Determination of susceptibility to intergranular corrosion of uns 31803 type duplex stainless steel by electrochemical reactivation technique

Arıkan, Mehmet Emin
In the present work the effect of isothermal ageing treatment on the microstructure and on the localized corrosion resistance of a duplex stainless steel (DSS) was investigated. Specimens taken from a hot rolled cylindrical duplex stainless bar with 22% Cr grade were solution annealed at 1050°C and then sensitization heat treatments were conducted at 650, 725 and 800°C with duration ranging from 100 to 31622 min. The microstructural changes were examined by the light optical microscopy (LOM) and scanning electron microscopy (SEM).
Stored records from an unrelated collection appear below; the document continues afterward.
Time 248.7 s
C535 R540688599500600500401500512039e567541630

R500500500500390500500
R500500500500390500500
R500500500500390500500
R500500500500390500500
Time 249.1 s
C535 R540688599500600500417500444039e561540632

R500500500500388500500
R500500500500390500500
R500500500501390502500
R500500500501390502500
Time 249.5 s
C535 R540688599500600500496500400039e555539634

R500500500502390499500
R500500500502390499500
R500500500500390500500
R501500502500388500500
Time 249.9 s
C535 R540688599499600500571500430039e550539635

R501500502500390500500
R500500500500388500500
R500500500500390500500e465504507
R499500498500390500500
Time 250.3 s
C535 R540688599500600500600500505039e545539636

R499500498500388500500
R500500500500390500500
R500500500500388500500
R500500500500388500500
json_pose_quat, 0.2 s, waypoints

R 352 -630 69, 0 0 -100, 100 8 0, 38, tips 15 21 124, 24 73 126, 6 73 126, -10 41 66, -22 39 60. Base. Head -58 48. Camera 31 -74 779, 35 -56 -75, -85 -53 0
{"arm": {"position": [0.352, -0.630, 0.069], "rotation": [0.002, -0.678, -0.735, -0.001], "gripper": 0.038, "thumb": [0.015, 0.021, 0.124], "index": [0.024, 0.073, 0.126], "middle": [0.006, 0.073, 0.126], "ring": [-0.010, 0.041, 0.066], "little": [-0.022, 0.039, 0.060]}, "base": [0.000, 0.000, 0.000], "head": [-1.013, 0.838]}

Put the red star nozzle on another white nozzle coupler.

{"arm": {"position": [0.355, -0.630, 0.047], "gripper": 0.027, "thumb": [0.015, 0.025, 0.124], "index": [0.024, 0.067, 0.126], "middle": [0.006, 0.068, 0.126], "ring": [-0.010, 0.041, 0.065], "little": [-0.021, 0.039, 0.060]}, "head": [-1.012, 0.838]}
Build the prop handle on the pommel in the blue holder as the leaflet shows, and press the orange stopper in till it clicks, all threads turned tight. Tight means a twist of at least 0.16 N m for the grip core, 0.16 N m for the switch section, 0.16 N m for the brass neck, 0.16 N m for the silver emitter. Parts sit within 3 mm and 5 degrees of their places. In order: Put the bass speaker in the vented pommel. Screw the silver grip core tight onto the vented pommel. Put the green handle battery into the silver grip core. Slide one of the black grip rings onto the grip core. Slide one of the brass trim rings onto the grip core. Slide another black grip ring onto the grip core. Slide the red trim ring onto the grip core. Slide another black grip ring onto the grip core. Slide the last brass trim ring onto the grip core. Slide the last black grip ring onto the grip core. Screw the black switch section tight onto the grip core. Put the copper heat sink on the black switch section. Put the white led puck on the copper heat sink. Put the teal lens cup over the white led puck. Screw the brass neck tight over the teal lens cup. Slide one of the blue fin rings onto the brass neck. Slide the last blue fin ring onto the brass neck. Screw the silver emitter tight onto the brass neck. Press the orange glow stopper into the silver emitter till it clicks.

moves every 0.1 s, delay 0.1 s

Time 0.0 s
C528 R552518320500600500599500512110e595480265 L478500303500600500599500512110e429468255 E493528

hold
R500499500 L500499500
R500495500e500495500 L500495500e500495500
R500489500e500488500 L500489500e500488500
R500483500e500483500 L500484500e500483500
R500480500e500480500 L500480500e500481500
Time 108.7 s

XRD technique and EDS analysis were used for microstructural evolution. Double Loop Electrochemical Potentiodynamic Reactivation (DLEPR) and standard weight loss immersion acid tests were performed in order to determine the degree of sensitization (DOS) to intergranular corrosion. The surfaces remained after the DLEPR test and the weight loss immersion test were also examined to observe the attack locations and their relationship with the chromium depleted zones. The degree of sensitization is measured by determining the ratio of the maximum current generated by the reactivation (reverse) scan to that of the anodic (forward) scan, (Ir/Ia) x 100. Ir is very small (less than 10-5 A/cm2) for solution annealed samples at 1050°C for 1 hr and those aged at 650°C for 100 and 316 min after the solution heat treatment, with the Ir/Ia ratios of 0.027634%, 0.033428% and 0.058928% respectively. Hence these samples were considered as unsensitized and their microstructure was composed of primary ferrite and austenite. However, Ir increased to values as high as 10-2 A/cm2 and even approached Ia for all samples aged for other temperatures and times, associated with high Ir/Ia ratios. The increased degree of sensitization can be attributed to stronger effect of chromium and molybdenum depleted areas. The microstructure was composed of primary ferrite and austenite including also sigma phase and the secondary austenite that would be responsible for the localized chromium impoverishment. The time required for sensitization was shorter in samples aged at higher temperatures. Accordingly ageing times of 1000 min at 725°C and of 316 min at 800°C were sufficient, whereas times longer than 10000 min was needed to achieve a sensitized structure at 650°C.